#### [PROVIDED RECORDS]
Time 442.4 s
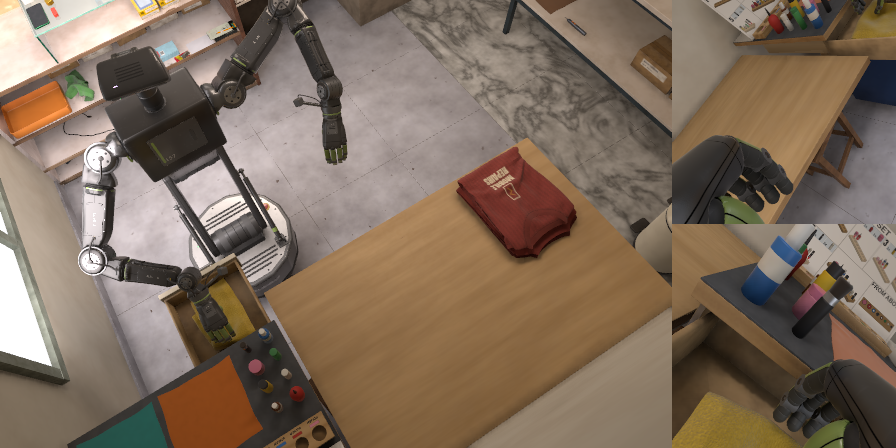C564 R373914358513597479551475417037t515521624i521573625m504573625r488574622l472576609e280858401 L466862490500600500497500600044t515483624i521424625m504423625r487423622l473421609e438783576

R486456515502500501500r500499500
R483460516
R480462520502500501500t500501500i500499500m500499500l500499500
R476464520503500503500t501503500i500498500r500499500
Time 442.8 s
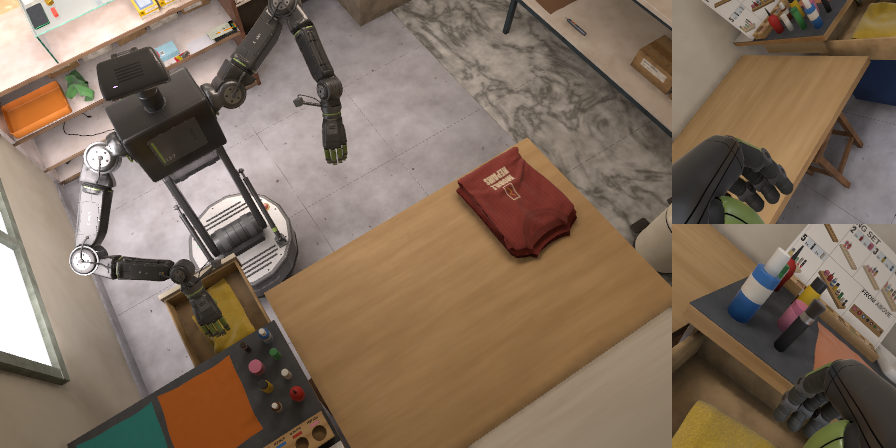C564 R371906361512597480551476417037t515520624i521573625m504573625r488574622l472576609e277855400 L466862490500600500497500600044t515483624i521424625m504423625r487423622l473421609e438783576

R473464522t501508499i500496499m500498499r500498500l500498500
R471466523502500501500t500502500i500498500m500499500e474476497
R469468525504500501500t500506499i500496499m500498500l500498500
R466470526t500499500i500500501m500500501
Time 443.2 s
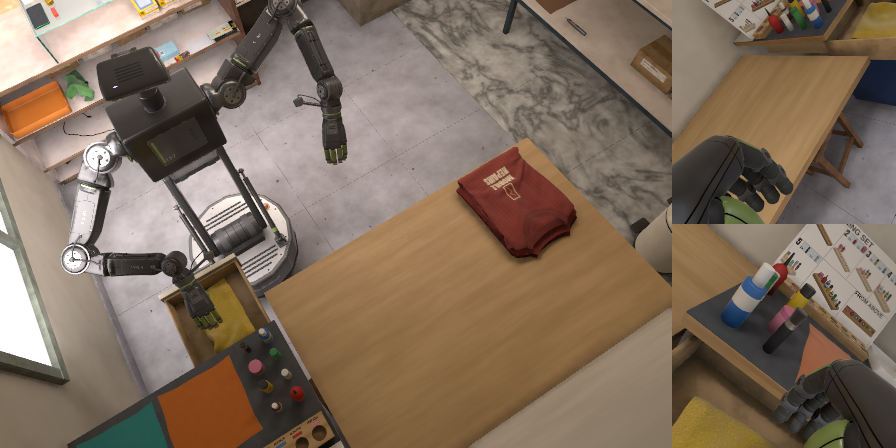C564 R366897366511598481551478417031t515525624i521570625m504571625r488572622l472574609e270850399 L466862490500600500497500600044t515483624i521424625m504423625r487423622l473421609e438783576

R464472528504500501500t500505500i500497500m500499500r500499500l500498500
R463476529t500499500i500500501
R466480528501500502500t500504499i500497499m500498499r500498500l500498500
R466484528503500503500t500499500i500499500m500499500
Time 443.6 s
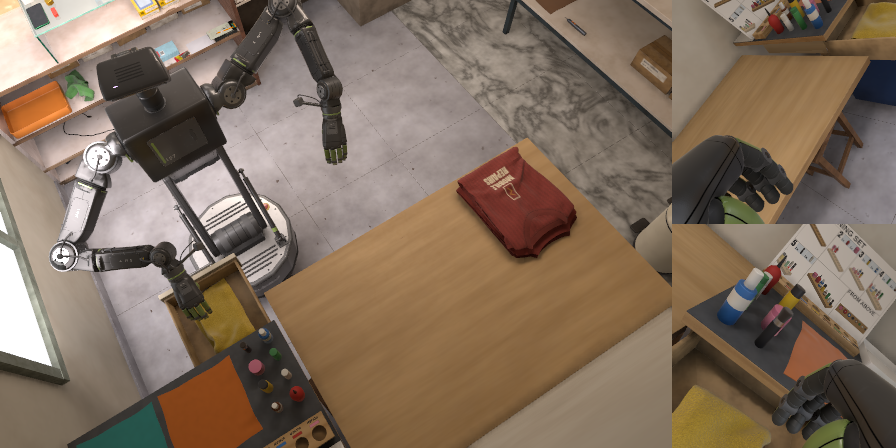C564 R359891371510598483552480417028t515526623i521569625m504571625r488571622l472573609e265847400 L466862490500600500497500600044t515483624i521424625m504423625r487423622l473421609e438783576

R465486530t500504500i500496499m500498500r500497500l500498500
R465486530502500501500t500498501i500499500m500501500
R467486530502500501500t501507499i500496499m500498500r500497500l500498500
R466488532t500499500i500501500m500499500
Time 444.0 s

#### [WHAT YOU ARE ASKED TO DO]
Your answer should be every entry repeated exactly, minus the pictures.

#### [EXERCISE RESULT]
Time 442.4 s
C564 R373914358513597479551475417037t515521624i521573625m504573625r488574622l472576609e280858401 L466862490500600500497500600044t515483624i521424625m504423625r487423622l473421609e438783576

R486456515502500501500r500499500
R483460516
R480462520502500501500t500501500i500499500m500499500l500499500
R476464520503500503500t501503500i500498500r500499500
Time 442.8 s
C564 R371906361512597480551476417037t515520624i521573625m504573625r488574622l472576609e277855400 L466862490500600500497500600044t515483624i521424625m504423625r487423622l473421609e438783576

R473464522t501508499i500496499m500498499r500498500l500498500
R471466523502500501500t500502500i500498500m500499500e474476497
R469468525504500501500t500506499i500496499m500498500l500498500
R466470526t500499500i500500501m500500501
Time 443.2 s
C564 R366897366511598481551478417031t515525624i521570625m504571625r488572622l472574609e270850399 L466862490500600500497500600044t515483624i521424625m504423625r487423622l473421609e438783576

R464472528504500501500t500505500i500497500m500499500r500499500l500498500
R463476529t500499500i500500501
R466480528501500502500t500504499i500497499m500498499r500498500l500498500
R466484528503500503500t500499500i500499500m500499500
Time 443.6 s
C564 R359891371510598483552480417028t515526623i521569625m504571625r488571622l472573609e265847400 L466862490500600500497500600044t515483624i521424625m504423625r487423622l473421609e438783576

R465486530t500504500i500496499m500498500r500497500l500498500
R465486530502500501500t500498501i500499500m500501500
R467486530502500501500t501507499i500496499m500498500r500497500l500498500
R466488532t500499500i500501500m500499500
Time 444.0 s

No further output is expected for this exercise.